As asylee is generally eligible to apply for a green card after 1 year in the US in asylum status. After you’ve applied it could take between 6 months to 1 year to receive your green card. Once you have the green card, you can then submit a petition to sponsor your foreign national spouse. Unfortunately, you then will need to wait another 1-2 years because a spouse of a green card holder is the F2A priority category, and this category is not current. See the visa bulletin for how long F2A category (spouses of permanent residents) are waiting.

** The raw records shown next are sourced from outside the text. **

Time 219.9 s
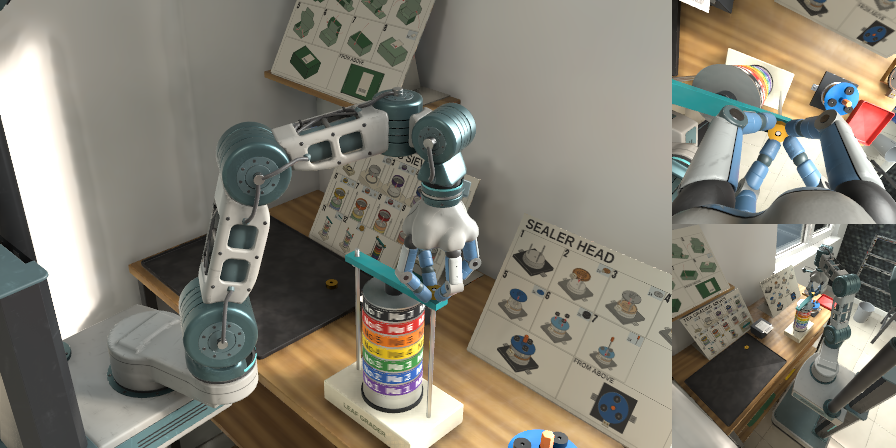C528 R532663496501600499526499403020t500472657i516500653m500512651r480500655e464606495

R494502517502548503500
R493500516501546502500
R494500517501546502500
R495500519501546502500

If you are filing form I-130 to petition for permanent residency for your spouse, you need to show your relationship is bona fide, or genuine. Give yourself time to think about what documents you have that can be used to prove your relationship. Below is a list with some ideas, but it is not a comprehensive list. An attorney can talk in more detail to you about your particular relationship and the best evidence for your case.
USCIS gives a list in the instructions of evidence to provide, and this is the best starting place. Below is USCIS’s list, with my advice for preparing evidence:
Documentation showing joint ownership or property
If you and your spouse own property together, like a house, car, or boat, include a title or deed with that shows both of your names.

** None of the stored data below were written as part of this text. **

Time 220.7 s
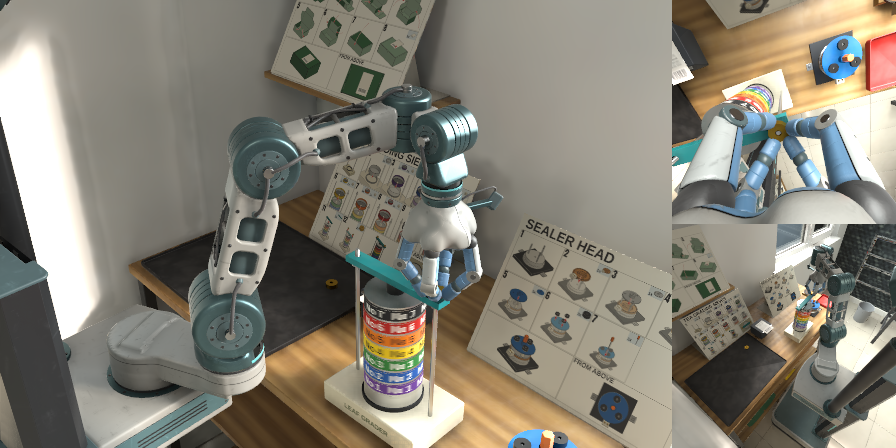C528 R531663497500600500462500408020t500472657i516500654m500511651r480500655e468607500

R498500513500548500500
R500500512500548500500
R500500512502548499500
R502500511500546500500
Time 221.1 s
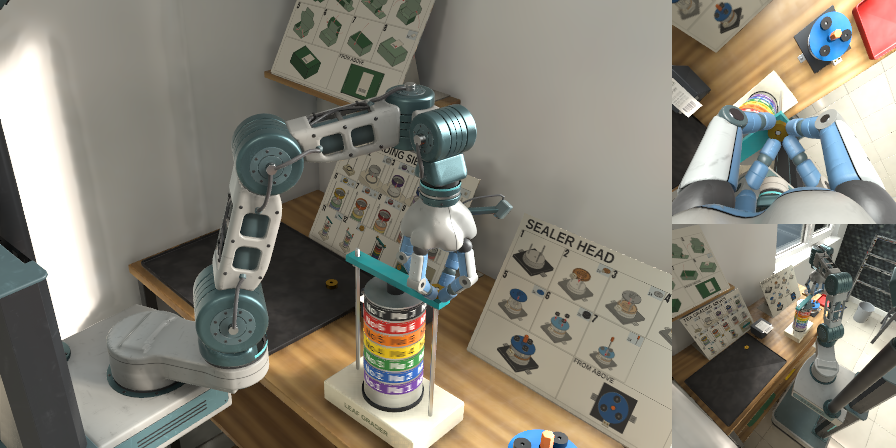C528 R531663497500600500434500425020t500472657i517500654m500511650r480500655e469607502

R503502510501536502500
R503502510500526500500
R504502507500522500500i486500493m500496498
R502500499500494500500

A lease showing joint tenancy of a common residence
Include a copy of your lease if it shows both names.
Documentation showing co-mingling of financial resources
While not required, many couples do share a checking or savings account, and this is a good way to show evidence of your relationship.
Birth certificate(s) of child(ren) born to you … and your spouse
This one is pretty straight-forward! Include birth certificates of any children you had together. Make sure both of your names are on the certificate(s).
Affidavits sworn to or affirmed by third parties having personal knowledge of the bona fides of the marital relationship
Ask family members and friends to write letters affirming your relationship. Writers should include their full name, how they know you, how they know about your marriage (e.g.: I know they are really in love, I attended their wedding, or I enjoy eating dinner with them, or we took a trip together last year). Letters should end with an oath, swearing that the information provided is accurate.
USCIS states that each affidavit should also include the writer’s full name, address, date/place of birth, relationship to the couple.
Normally, it is also beneficial for the couple to write similar affidavits explaining how they met and describing the the relationship.
Any other relevant documentation to establish that there is an ongoing marital union
Include 3-10 photographs showing you and your spouse together in different places, seasons, and with different people.
Print and include emails, text messages, cards, or other notes between the two of you that show your relationship
Include your tax return, if it shows both of your names.
Another idea is to dig up records from trips you’ve taken together. Find airline tickets, confirmation emails, or matching passport stamps. These can be organized and labeled to show you travelled together to the same places.
Still need more evidence? Be creative! Look for Facebook posts showing both of you, receipts for wedding rings, wedding announcements, and photos from your wedding. Find documents for insurance benefits that have both your names, or even copies of your state ID’s showing you have the same address.